That method (1) has the DM playing the role of the player by deciding for the player what their own character does and
If you want your character to take precise actions,
you must speak precisely. If you wish to retain agency,
be your own agent. If you act carelessly, how should anyone know that it wasn't intentional?
And sure, you
could play where the DM says:
"You open the door and see a 20x20 foot room. In the middle is a porcelain vase on top of a small stone pillar. None of your characters notice it without searching, but the pillar and vase are trapped with a contact poison. Also, there's a concealed panel in the floor by the wall, but again, you'd have to search to find it. What do you do?"
I know that my table would dislike that approach. The players would feel like that breaks immersion for them quite badly. They
want to be surprised or mistaken for their carelessness. It's a fundamental part of the game.
(2) potentially breaks "immersion" so the DM and player can hash out what the character is actually doing, after the player objects to the DM taking over their character for them.
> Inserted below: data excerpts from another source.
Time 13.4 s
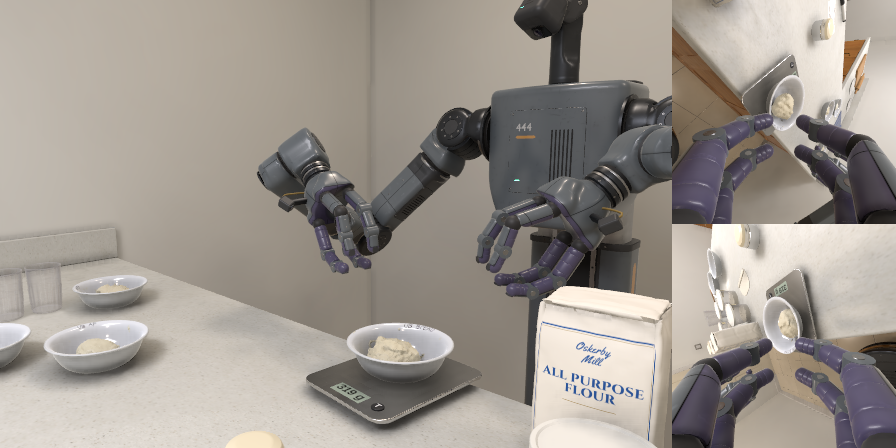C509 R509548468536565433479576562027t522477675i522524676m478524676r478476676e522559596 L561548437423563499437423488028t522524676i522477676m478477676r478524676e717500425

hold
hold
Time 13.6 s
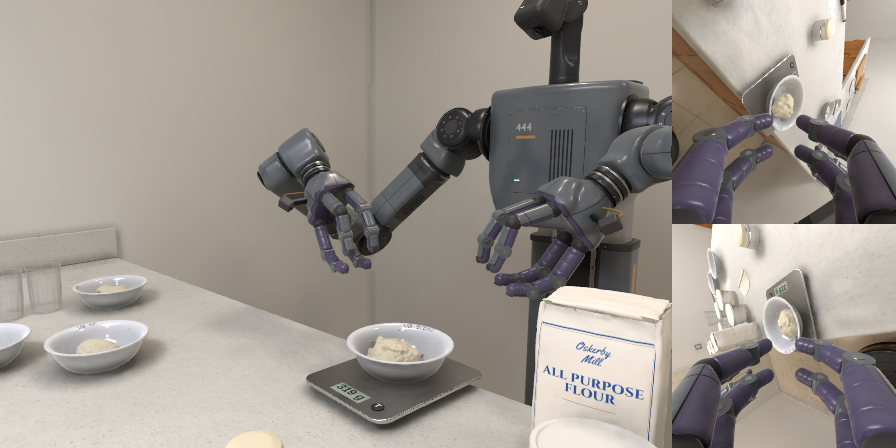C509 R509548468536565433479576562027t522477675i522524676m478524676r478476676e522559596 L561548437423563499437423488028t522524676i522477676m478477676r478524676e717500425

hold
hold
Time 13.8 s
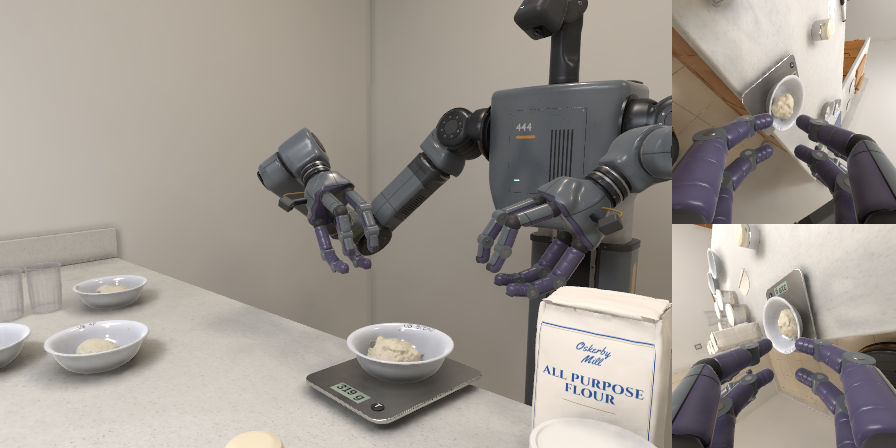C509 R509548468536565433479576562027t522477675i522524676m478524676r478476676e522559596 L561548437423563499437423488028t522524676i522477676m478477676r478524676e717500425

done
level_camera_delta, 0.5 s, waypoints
If you care about "no metagaming" and maintaining "immersion," how does this approach serve your goals?
Rewinding time a few seconds breaks immersion far less than telling the player that traps exist that their characters don't know about and then expecting the players to roleplay honestly. Yes, they
should be able to do that, but it makes roleplaying needlessly difficult. It also eliminates an intentional game feature: keeping player knowledge and character knowledge the same to enhance verisimilitude.
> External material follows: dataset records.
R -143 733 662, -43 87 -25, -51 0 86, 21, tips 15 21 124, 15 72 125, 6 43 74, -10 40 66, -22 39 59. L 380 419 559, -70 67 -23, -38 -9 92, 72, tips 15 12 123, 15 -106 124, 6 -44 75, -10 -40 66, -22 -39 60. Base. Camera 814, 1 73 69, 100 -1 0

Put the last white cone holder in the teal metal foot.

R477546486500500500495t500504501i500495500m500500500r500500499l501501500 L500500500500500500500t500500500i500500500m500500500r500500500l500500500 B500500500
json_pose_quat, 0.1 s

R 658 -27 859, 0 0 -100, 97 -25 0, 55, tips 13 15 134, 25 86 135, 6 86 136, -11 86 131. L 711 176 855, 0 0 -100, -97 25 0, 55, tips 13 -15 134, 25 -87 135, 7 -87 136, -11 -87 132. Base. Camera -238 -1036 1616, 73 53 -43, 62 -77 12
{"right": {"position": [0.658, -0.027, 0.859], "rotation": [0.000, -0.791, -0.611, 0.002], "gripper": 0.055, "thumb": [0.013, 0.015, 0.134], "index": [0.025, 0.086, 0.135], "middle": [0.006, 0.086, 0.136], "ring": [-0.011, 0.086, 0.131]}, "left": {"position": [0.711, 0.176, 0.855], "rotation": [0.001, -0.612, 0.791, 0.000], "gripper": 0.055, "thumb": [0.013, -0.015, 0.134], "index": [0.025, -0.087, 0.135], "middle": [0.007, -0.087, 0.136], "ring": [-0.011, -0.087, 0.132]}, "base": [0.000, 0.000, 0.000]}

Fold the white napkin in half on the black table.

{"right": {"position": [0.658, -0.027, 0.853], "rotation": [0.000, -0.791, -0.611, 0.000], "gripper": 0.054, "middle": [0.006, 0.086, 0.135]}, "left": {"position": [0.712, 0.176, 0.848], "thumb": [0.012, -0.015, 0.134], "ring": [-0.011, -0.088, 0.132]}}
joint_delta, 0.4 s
Like if the player says, "The key must be inside the vase. I run in and smash it with my club!" And the DM says, "Actually you fall into a concealed pit trap three steps into the room before you make it to the vase," I don't think that time rewind is actually breaking immersion. The character attempts to complete an intended action, and the game-world's reality intervenes in an unpleasant way. Indeed, the existence of reaction actions means this kind of temporal anomaly is literally a game mechanic for PCs and NPCs, making it unavoidable.
That's just my opinion,
but you don't need me to clarify that.
Reading the last few pages, I don't see you making any new points at all. At this point it feels like we've belabored the point well beyond critique. I think instead of continuing to claim problems with the methods we're saying work just fine for us, it's time for you to explain how you run it instead. You're clearly not making a convincing argument by just claiming our method is worse. You're just claiming it could be run differently, which isn't a particularly strong or enlightening counterpoint.